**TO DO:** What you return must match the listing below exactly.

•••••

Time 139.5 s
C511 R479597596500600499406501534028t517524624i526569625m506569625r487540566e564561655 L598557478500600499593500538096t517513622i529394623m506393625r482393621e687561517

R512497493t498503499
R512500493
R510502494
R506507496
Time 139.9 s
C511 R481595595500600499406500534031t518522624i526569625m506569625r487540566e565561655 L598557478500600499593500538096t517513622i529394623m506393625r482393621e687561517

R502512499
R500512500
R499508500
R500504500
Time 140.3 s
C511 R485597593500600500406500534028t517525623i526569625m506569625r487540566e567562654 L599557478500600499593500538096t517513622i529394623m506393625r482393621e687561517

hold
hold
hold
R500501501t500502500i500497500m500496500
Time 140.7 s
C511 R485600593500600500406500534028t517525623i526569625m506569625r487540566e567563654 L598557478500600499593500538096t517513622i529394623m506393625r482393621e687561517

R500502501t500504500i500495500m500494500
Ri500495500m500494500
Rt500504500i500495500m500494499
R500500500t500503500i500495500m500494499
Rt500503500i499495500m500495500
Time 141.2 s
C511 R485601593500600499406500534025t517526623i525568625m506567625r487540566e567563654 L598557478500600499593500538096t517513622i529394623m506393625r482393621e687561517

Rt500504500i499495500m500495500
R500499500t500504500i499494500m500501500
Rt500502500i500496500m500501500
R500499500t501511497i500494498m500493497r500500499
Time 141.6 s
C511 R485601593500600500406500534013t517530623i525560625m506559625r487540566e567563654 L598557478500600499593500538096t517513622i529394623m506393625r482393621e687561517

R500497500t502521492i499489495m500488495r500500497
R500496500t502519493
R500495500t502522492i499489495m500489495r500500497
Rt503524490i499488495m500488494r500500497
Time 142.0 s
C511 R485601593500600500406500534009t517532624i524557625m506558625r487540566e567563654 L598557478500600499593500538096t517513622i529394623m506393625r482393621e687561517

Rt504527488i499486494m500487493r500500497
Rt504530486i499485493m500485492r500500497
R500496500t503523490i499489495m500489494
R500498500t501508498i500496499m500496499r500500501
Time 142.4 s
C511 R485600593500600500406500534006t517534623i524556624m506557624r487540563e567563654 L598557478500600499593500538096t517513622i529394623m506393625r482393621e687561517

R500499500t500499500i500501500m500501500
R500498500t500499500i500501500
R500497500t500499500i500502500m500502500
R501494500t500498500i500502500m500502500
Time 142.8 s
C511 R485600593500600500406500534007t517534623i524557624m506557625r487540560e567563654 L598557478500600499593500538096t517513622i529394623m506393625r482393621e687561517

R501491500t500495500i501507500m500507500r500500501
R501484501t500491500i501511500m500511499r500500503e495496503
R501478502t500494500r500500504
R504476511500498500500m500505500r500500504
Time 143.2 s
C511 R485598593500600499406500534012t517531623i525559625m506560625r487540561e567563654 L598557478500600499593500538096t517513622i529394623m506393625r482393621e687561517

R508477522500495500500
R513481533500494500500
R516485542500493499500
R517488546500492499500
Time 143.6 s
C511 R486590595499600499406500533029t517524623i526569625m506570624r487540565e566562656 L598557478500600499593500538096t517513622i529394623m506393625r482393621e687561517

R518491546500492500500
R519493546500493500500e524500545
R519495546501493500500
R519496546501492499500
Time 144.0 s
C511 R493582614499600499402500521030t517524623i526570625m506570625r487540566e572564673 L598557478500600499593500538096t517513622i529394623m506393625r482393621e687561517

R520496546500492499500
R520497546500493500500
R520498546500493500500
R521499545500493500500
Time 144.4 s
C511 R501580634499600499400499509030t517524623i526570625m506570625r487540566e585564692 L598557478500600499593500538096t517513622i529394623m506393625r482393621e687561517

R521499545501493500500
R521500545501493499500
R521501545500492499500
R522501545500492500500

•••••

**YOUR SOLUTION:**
Time 139.5 s
C511 R479597596500600499406501534028t517524624i526569625m506569625r487540566e564561655 L598557478500600499593500538096t517513622i529394623m506393625r482393621e687561517

R512497493t498503499
R512500493
R510502494
R506507496
Time 139.9 s
C511 R481595595500600499406500534031t518522624i526569625m506569625r487540566e565561655 L598557478500600499593500538096t517513622i529394623m506393625r482393621e687561517

R502512499
R500512500
R499508500
R500504500
Time 140.3 s
C511 R485597593500600500406500534028t517525623i526569625m506569625r487540566e567562654 L599557478500600499593500538096t517513622i529394623m506393625r482393621e687561517

hold
hold
hold
R500501501t500502500i500497500m500496500
Time 140.7 s
C511 R485600593500600500406500534028t517525623i526569625m506569625r487540566e567563654 L598557478500600499593500538096t517513622i529394623m506393625r482393621e687561517

R500502501t500504500i500495500m500494500
Ri500495500m500494500
Rt500504500i500495500m500494499
R500500500t500503500i500495500m500494499
Rt500503500i499495500m500495500
Time 141.2 s
C511 R485601593500600499406500534025t517526623i525568625m506567625r487540566e567563654 L598557478500600499593500538096t517513622i529394623m506393625r482393621e687561517

Rt500504500i499495500m500495500
R500499500t500504500i499494500m500501500
Rt500502500i500496500m500501500
R500499500t501511497i500494498m500493497r500500499
Time 141.6 s
C511 R485601593500600500406500534013t517530623i525560625m506559625r487540566e567563654 L598557478500600499593500538096t517513622i529394623m506393625r482393621e687561517

R500497500t502521492i499489495m500488495r500500497
R500496500t502519493
R500495500t502522492i499489495m500489495r500500497
Rt503524490i499488495m500488494r500500497
Time 142.0 s
C511 R485601593500600500406500534009t517532624i524557625m506558625r487540566e567563654 L598557478500600499593500538096t517513622i529394623m506393625r482393621e687561517

Rt504527488i499486494m500487493r500500497
Rt504530486i499485493m500485492r500500497
R500496500t503523490i499489495m500489494
R500498500t501508498i500496499m500496499r500500501
Time 142.4 s
C511 R485600593500600500406500534006t517534623i524556624m506557624r487540563e567563654 L598557478500600499593500538096t517513622i529394623m506393625r482393621e687561517

R500499500t500499500i500501500m500501500
R500498500t500499500i500501500
R500497500t500499500i500502500m500502500
R501494500t500498500i500502500m500502500
Time 142.8 s
C511 R485600593500600500406500534007t517534623i524557624m506557625r487540560e567563654 L598557478500600499593500538096t517513622i529394623m506393625r482393621e687561517

R501491500t500495500i501507500m500507500r500500501
R501484501t500491500i501511500m500511499r500500503e495496503
R501478502t500494500r500500504
R504476511500498500500m500505500r500500504
Time 143.2 s
C511 R485598593500600499406500534012t517531623i525559625m506560625r487540561e567563654 L598557478500600499593500538096t517513622i529394623m506393625r482393621e687561517

R508477522500495500500
R513481533500494500500
R516485542500493499500
R517488546500492499500
Time 143.6 s
C511 R486590595499600499406500533029t517524623i526569625m506570624r487540565e566562656 L598557478500600499593500538096t517513622i529394623m506393625r482393621e687561517

R518491546500492500500
R519493546500493500500e524500545
R519495546501493500500
R519496546501492499500
Time 144.0 s
C511 R493582614499600499402500521030t517524623i526570625m506570625r487540566e572564673 L598557478500600499593500538096t517513622i529394623m506393625r482393621e687561517

R520496546500492499500
R520497546500493500500
R520498546500493500500
R521499545500493500500
Time 144.4 s
C511 R501580634499600499400499509030t517524623i526570625m506570625r487540566e585564692 L598557478500600499593500538096t517513622i529394623m506393625r482393621e687561517

R521499545501493500500
R521500545501493499500
R521501545500492499500
R522501545500492500500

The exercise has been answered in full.